13.       Training. Franchisor will provide Franchisee and at least one additional employee of Franchisee (including the Manager, if the Franchisor will not be the Manager) with a minimum of three weeks training at the Franchisor's training center in Bradenton, Florida. Franchisor will also provide Franchisee with one week of assistance by a Franchise Systems Consultant at the proposed Center in connection with the Center's opening, and three days follow-up training four to six weeks after the Center's opening. The Franchisee shall be responsible for travel and living expenses in connection with such training. From time to time Franchisor may provide refresher training programs or seminars to be attended by Franchisee or his managers or employees (at Franchisee's expense) at such location or locations as may be designated by Franchisor. Attendance at such refresher programs will not be required more than twice a year.

14.       Services of Franchisor. In addition to the services of Franchisor set forth elsewhere herein, and provided the Franchisee is not then in default of this Agreement, Franchisor may, to the extent Franchisor in its sole discretion deems appropriate:

(a)        Before and immediately after the opening of the Center, provide a person to assist Franchisee in establishing procedures and training of personnel.

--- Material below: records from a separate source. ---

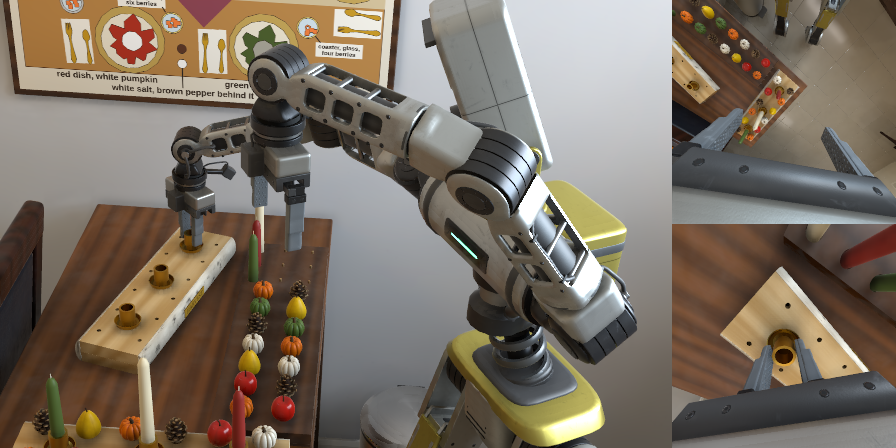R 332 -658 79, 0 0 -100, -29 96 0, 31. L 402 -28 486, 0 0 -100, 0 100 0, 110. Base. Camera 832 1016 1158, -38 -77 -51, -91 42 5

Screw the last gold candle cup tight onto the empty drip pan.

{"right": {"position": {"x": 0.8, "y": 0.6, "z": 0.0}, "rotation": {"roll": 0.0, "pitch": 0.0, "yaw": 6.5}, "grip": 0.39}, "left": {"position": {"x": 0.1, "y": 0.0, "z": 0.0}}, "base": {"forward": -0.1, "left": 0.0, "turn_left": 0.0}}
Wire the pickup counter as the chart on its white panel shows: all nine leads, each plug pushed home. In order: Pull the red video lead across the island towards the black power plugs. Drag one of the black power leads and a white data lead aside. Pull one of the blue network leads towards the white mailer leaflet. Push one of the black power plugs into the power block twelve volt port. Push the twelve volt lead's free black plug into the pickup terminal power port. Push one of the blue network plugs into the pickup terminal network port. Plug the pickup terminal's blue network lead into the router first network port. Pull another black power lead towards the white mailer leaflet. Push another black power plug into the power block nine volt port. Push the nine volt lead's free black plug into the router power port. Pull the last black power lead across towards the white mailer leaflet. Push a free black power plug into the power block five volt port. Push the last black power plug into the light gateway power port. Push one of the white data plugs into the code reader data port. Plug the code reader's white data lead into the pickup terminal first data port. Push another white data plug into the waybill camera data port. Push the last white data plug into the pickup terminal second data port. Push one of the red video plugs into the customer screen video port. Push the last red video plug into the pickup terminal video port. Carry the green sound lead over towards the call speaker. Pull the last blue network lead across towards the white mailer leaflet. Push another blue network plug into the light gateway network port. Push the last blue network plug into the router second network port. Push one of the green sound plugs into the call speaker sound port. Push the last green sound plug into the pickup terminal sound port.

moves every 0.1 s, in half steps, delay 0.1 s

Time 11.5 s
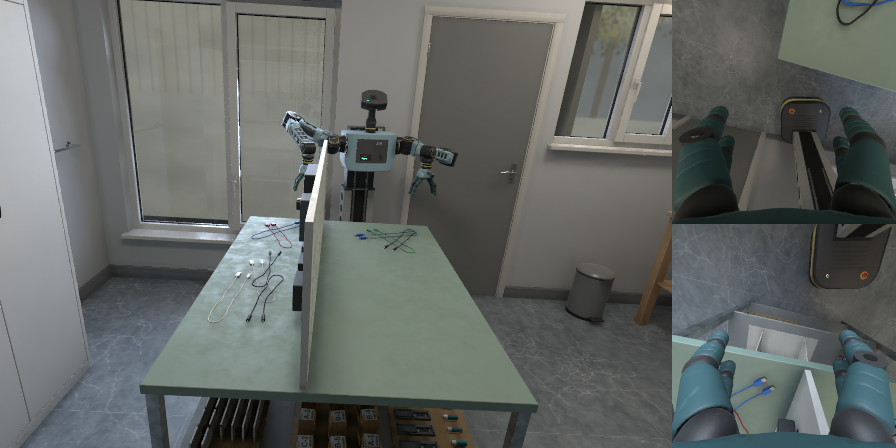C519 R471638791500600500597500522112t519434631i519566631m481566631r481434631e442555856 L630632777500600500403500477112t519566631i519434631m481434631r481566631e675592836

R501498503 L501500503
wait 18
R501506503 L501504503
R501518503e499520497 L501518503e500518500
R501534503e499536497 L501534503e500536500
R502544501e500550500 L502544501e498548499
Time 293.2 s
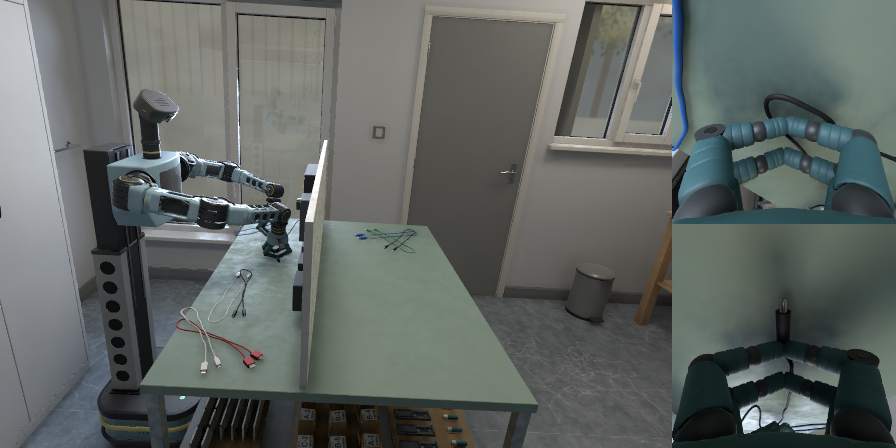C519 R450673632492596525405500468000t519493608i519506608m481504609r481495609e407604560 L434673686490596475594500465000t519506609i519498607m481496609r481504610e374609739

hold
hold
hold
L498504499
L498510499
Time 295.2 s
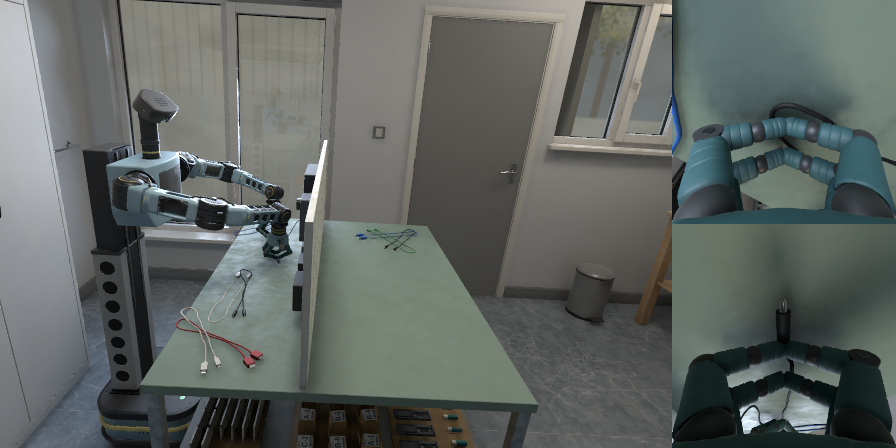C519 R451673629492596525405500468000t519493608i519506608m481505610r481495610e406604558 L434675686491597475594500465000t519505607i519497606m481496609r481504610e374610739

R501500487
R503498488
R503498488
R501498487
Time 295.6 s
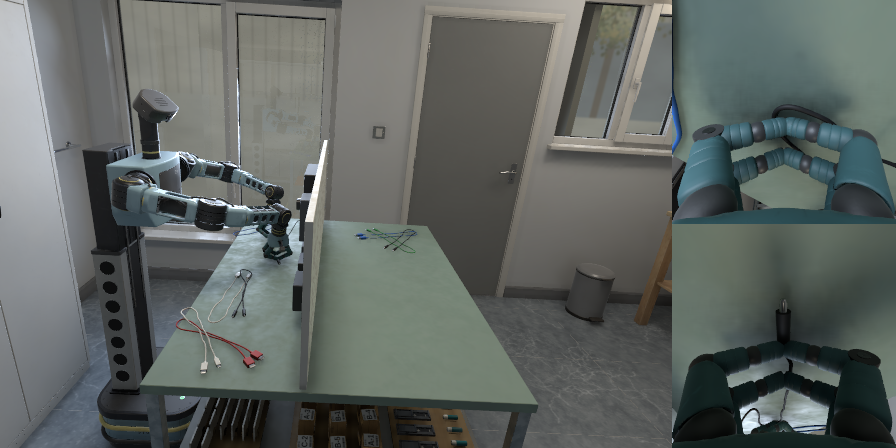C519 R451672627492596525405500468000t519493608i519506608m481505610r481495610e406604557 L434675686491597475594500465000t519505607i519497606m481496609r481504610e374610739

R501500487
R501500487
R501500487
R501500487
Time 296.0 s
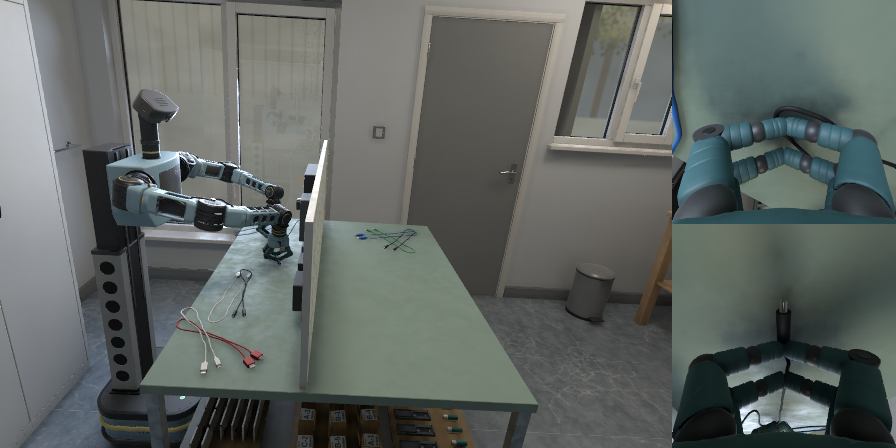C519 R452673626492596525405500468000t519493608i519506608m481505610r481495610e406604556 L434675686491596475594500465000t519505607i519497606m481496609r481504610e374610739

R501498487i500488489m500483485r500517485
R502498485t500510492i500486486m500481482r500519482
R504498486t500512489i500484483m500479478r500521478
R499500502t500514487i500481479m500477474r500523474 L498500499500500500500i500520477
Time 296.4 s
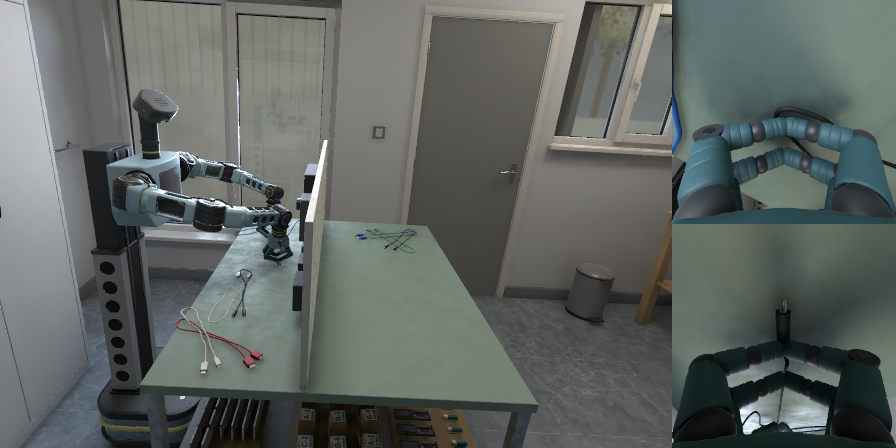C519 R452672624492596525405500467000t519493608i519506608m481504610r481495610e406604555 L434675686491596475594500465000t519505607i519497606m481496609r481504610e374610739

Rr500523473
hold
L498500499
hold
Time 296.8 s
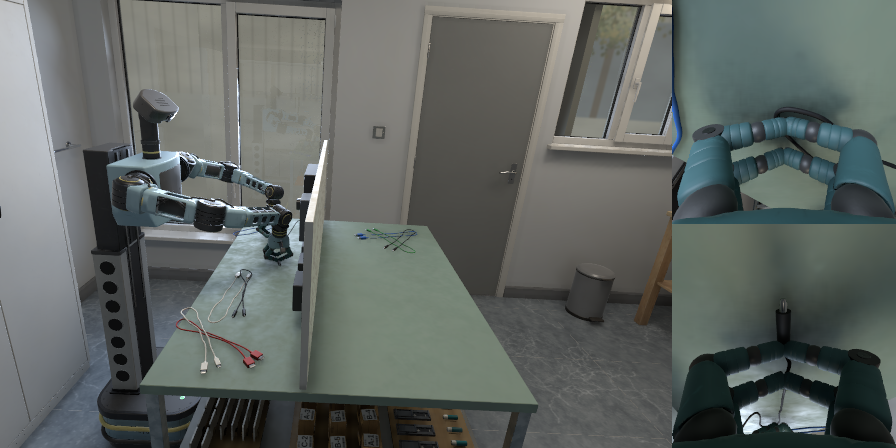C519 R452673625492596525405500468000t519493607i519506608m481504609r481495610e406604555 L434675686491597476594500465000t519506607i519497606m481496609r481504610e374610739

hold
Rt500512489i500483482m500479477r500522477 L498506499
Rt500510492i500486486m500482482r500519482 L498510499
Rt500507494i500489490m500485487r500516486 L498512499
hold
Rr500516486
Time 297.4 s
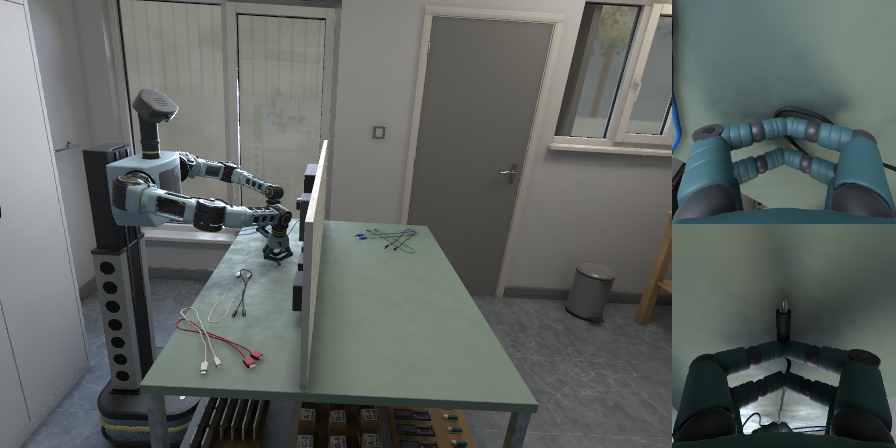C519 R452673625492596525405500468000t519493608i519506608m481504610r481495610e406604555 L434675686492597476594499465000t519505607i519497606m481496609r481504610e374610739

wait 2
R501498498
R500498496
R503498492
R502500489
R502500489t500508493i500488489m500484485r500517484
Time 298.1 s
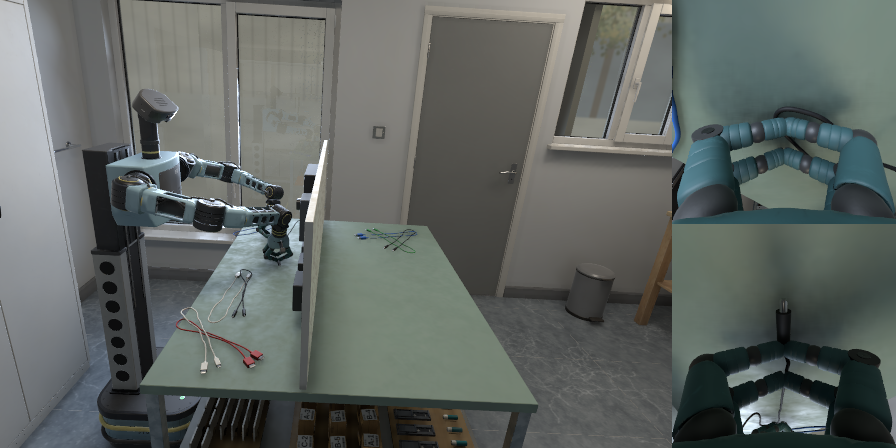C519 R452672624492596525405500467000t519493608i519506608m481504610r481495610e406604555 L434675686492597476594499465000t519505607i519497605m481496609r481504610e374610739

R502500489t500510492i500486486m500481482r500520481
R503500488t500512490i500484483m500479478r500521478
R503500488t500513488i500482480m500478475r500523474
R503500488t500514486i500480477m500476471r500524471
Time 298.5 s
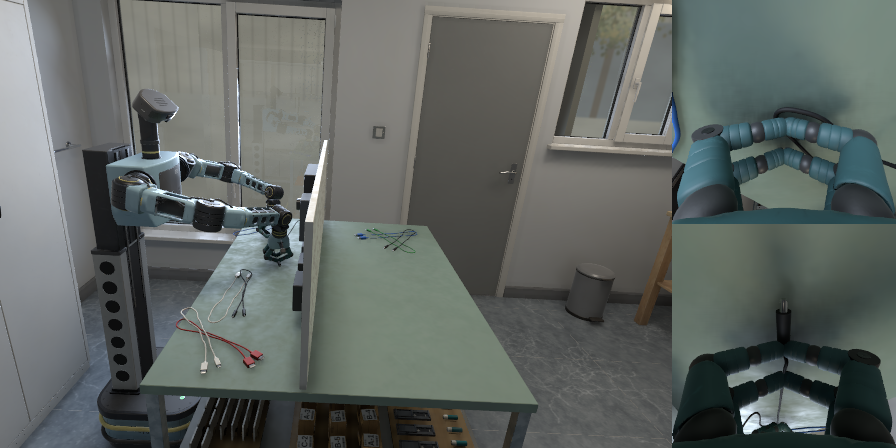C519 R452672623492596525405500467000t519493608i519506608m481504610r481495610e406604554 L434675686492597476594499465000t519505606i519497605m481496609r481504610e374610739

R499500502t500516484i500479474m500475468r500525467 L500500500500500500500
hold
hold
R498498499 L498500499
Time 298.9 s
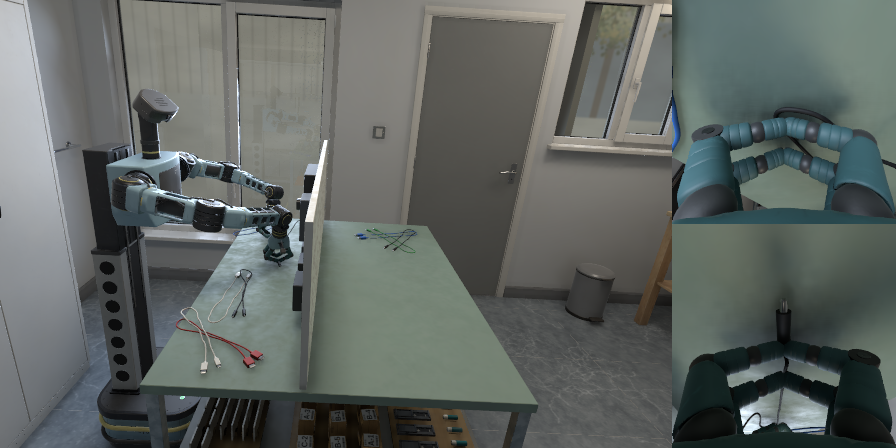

(b)        Inspect the Center from time to time to enhance uniformity and quality control. Franchisor's personnel and agents shall have the right to enter upon the Center premises at any reasonable time for the purpose of examination, conference with Franchisee or his employees, inspection and testing of the products and items sold in the Center and for all other purposes in connection with the terms of this Agreement, Franchisor's Confidential Resource Library and other applicable rules. Franchisee shall remedy any defects, deficiencies or unsatisfactory conditions discovered by Franchisor's personnel promptly upon their being communicated to Franchisee.

(c)        Consult with Franchisee from time to time concerning operation of the Center .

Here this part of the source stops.